A pre-dawn balloon flight is designed to catch the sunrise over Thebes, the City of the Dead. There are bird’s-eye views of bemused donkeys, and the voyeuristic pleasure of spotting families asleep on mud roofs, or an antlike funeral procession treading across the desert.
Set on the West Bank of the Nile, facing Luxor, Thebes was the counterpart to Luxor’s City of the Living. As dawn turns the desert tawny, views across the valley reveal the Nile on one side and mountains on the other. Beside the world’s longest river lie mud-brick hovels, harsh limestone cliffs—and the tombs.
The balloon drifts from the Valley of the Kings to the Valley of the Queens, revealing Pharaonic honeycomb tombs, including Tutankhamen’s resting place and Queen Hatshepsut’s tomb, carved from the rock face. The balloon also hovers over the excavations taking place around the Avenue of Sphinxes. Watch the sun rise over the Temple of Hatshepsut at Luxor, burning off the last vestiges of the night.
If you visit in October, consider getting married in Karnak Temple; during that month couples can tie the knot in Pharaonic style—just as Egyptian kings and queens did more than 5,000 years ago.
Brussels Royal Greenhouses in Laeken
This experience is equally exotic so dismiss the "boring Brussels" stereotypes. Brussels’s surreal side emerges in the mysterious paintings of Magritte—and in the clash of the magical and the mundane seen in the Royal Greenhouses in Laeken. Set on the edge of the city, these palatial greenhouses are where the heady scents of the colonial Congo are transported to everyday Brussels. Entranced visitors drift past orchids, azaleas and camellias, breathing in the steamy fragrances of bitter oranges and damp ferns. The sinuous art nouveau lines reveal shifting perspectives and sudden glimpses of green canopies, cupolas, turrets, and vaulted tunnels of glass.
The city’s tropical greenhouses began as a royal whim, a work of self-glorification spearheaded by King Leopold II (1835–1909). Leopold never deigned to visit the Belgian Congo, but, as a passionate plant man, he expected the Congo to be shipped to him at regular intervals. The challenge was to create “an everlasting springtime in a perfect palace of glass,” teasing a tropical garden to grow in northern climes.
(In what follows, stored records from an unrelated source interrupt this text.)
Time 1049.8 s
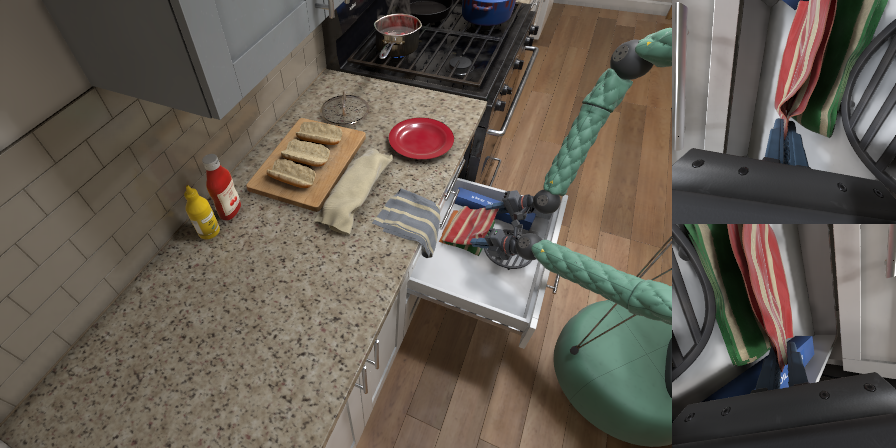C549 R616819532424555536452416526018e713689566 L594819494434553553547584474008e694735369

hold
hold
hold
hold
Leopold’s architects and gardeners fulfilled his every wish, but credit must also be given to the king, whose passion for building was matched by his fascination with exotic plants and palms: from rubber plants and weeping figs to pineapples and dwarf bananas. In these winter gardens, Leopold entertained his friends, swam in his glass-canopied pool, and paraded on an African elephant. (Do contact Laeken before travelling, however, as the greenhouses can only be visited for a brief period every year).